Bestimmte kristalline Schichten wachsen anders als klassische Kristalle - und bestätigen dabei einen bisher nur theoretisch vorhergesagten Effekt.
Silbern glänzende Kugeln, eine davon blau, in einem kubisch-primitiven Gitter

Eine auf den ersten Blick widersinnig erscheinende Vorhersage über das Verhalten von zweidimensionalen Kristallen hat sich nach über einem Jahrhundert bestätigt. Wie eine Arbeitsgruppe um James J. De Yoreo von der University of Washington in Seattle berichtet, wachsen hochgeordnete Schichten bestimmter Peptide, ohne dass Aktivierungsenergie nötig ist. Wie die Arbeitsgruppe in »Science« berichtet, scheinen die Lagen aus kurzen Eiweißmolekülen damit ein grundlegendes Gesetz der Kristallbildung zu verletzen: Je größer der Kristall wird, desto größer wird auch seine Oberfläche und damit wächst die Oberflächenenergie. Diese Energie muss eigentlich beim Wachstum des Kristalls in Form von Aktivierungsenergie aufgebracht werden. Die von De Yoreo und seinem Team untersuchten Systeme wachsen jedoch ohne diese Barriere.

Das zeigen einerseits direkte Messungen der Wachstumsrate der Schichten mit Hilfe eines Rasterkraftmikroskops, andererseits begleitende Computersimulationen. Damit unterscheiden sich diese Systeme grundlegend von klassischen Kristallen. Bei denen nämlich hängt das Wachstum der kleinsten Kristalle einerseits von der Energie ab, die beim Anlagern frei wird, andererseits von den Energiekosten durch die vergrößerte Oberfläche. Letztere wächst proportional zum Radius, die begünstigende freie Energie dagegen mit seinem Quadrat.

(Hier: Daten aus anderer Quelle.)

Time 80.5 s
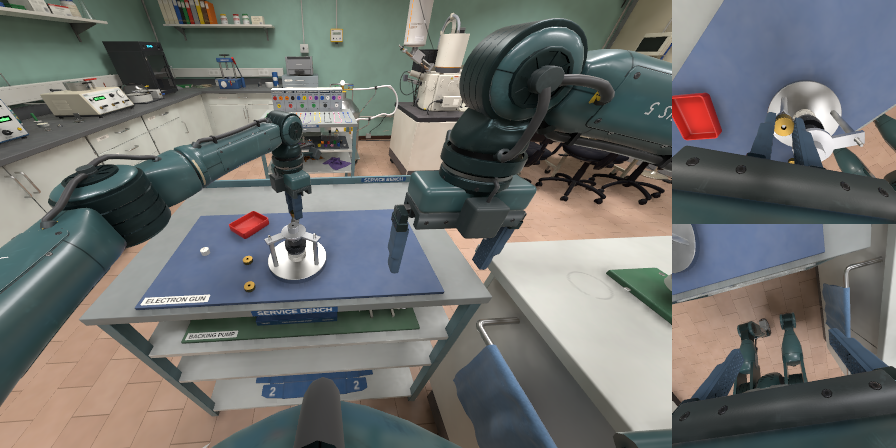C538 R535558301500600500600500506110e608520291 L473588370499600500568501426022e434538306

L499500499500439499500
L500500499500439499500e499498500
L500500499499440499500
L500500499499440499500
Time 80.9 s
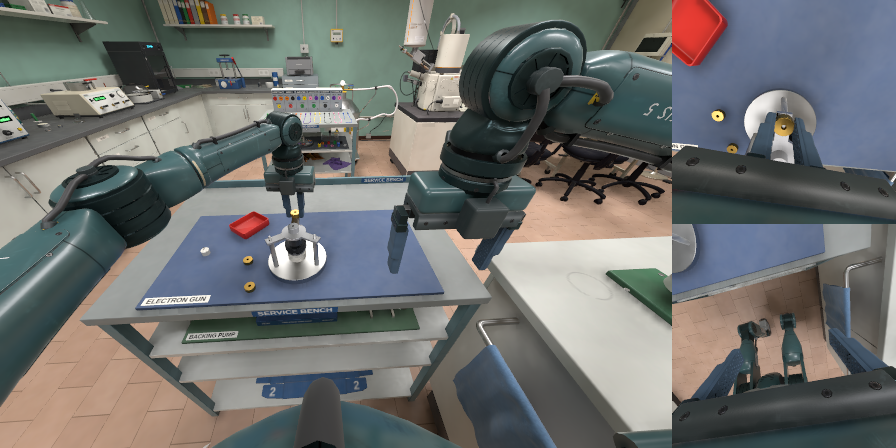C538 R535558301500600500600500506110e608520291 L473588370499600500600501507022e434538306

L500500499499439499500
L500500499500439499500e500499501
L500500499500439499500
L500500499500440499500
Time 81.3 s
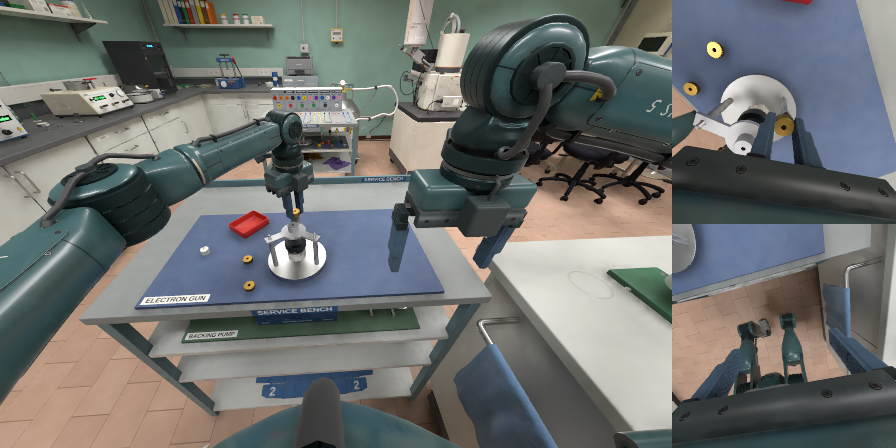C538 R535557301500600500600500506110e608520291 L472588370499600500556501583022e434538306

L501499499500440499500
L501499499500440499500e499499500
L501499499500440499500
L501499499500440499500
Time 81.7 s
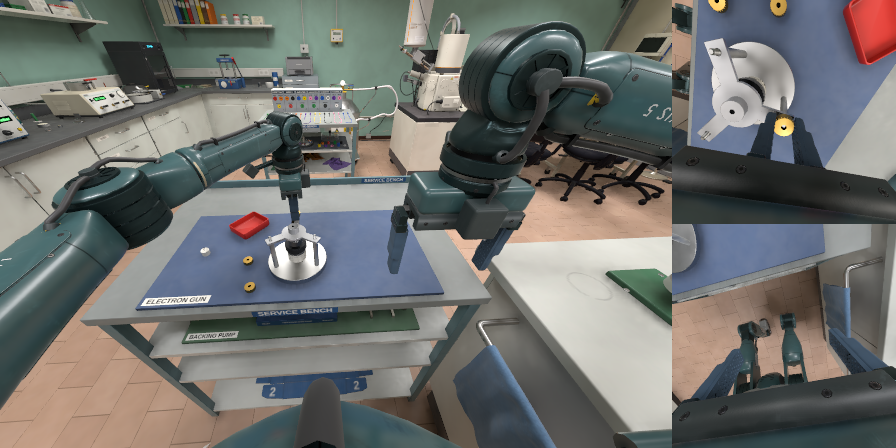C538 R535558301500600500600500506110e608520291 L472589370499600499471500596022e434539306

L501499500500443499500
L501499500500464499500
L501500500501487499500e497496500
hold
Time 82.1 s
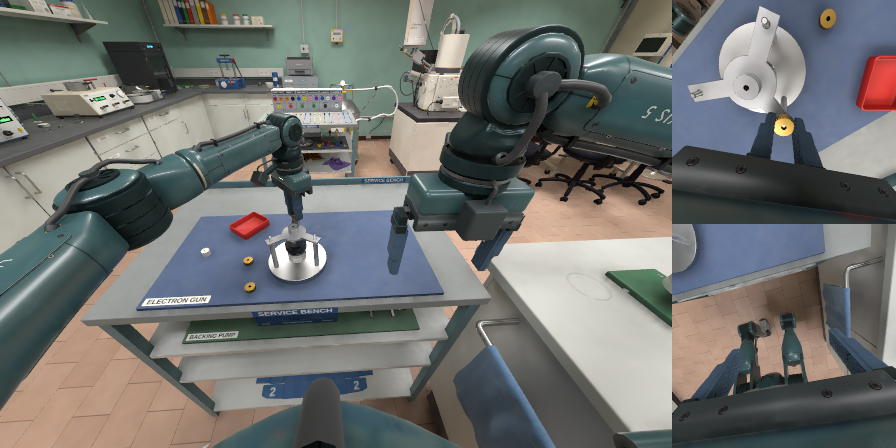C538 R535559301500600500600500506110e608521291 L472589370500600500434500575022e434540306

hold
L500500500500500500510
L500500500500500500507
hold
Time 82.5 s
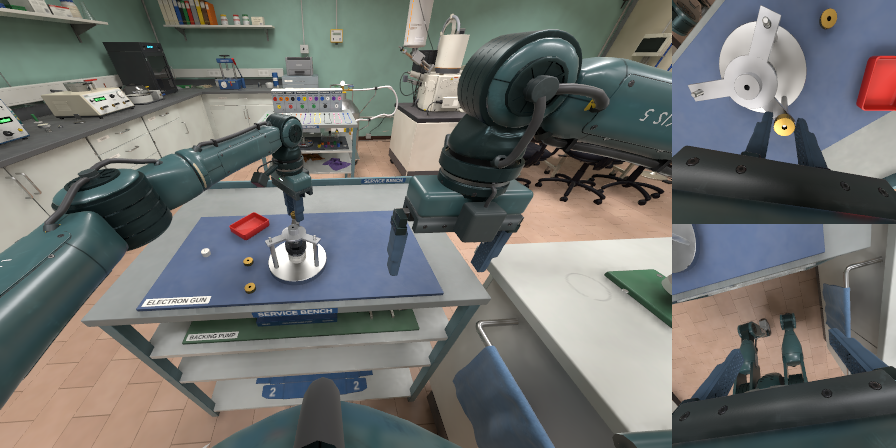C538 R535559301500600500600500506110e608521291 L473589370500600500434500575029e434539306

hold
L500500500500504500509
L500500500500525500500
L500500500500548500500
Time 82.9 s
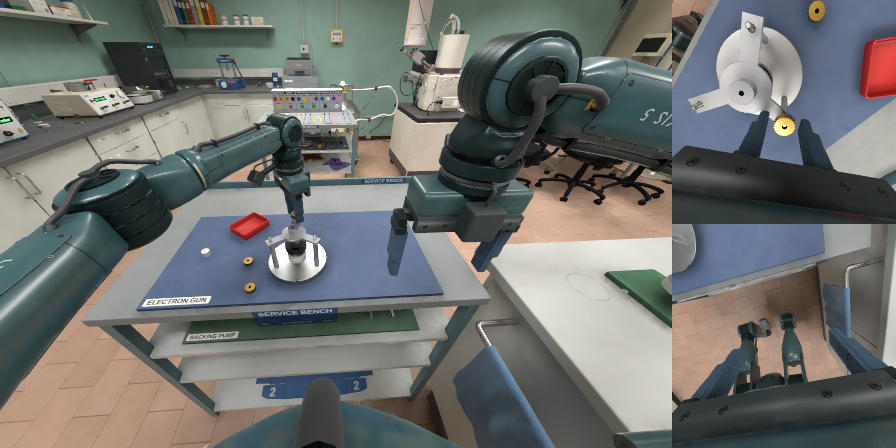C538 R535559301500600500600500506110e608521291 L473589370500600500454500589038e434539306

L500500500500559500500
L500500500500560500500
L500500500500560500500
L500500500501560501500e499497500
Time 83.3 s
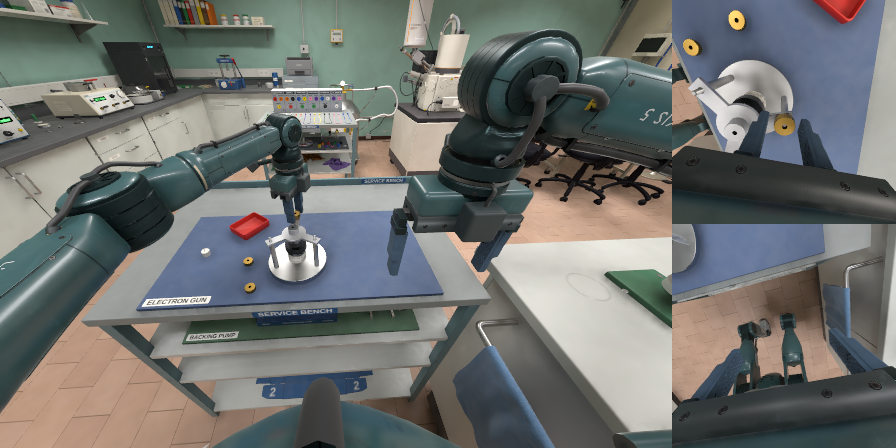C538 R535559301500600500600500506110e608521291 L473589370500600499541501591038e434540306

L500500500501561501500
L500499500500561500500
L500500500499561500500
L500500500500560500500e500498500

Dieser Effekt mag nebensächlich klingen, er hat allerdings dramatische Folgen für das Verhalten von klassischen Kristallen. Einerseits nämlich wachsen größere Kristalle in manchen Systemen durch diesen Effekt auf Kosten kleinerer; dieser Effekt steckt hinter dem als Ostwald-Reifung bekannten Phänomen, das die Stabilität von Salben ebenso beeinflusst wie die von Stählen. Außerdem haben solche Kristalle einen kritischen Radius: Molekülansammlungen unterhalb dieser Größe lösen sich auf, weil ihre Oberfläche zu groß wird. Die Peptide von De Yoreos Gruppe dagegen tun das nicht: Ihr kritischer Radius ist null.

Diese auf den ersten Blick gegen alle Gesetze der Kristallbildung verstoßende Besonderheit hat, wie das Team feststellte, ihren Ursprung im besonderen Wachstumsprozess der zweidimensionalen Kristalle. Die Schichten wachsen nämlich keineswegs in alle Richtungen gleichmäßig – sondern streng entlang einzelner Molekülreihen. Solches eindimensionales Kristallwachstum wiederum sollte tatsächlich ohne Aktivierungsenergie funktionieren, hatten Kristalltheoretiker bereits in der Frühzeit des Fachs vorhergesagt, aber bisher war es nie gelungen, den Effekt in der Praxis zu beobachten.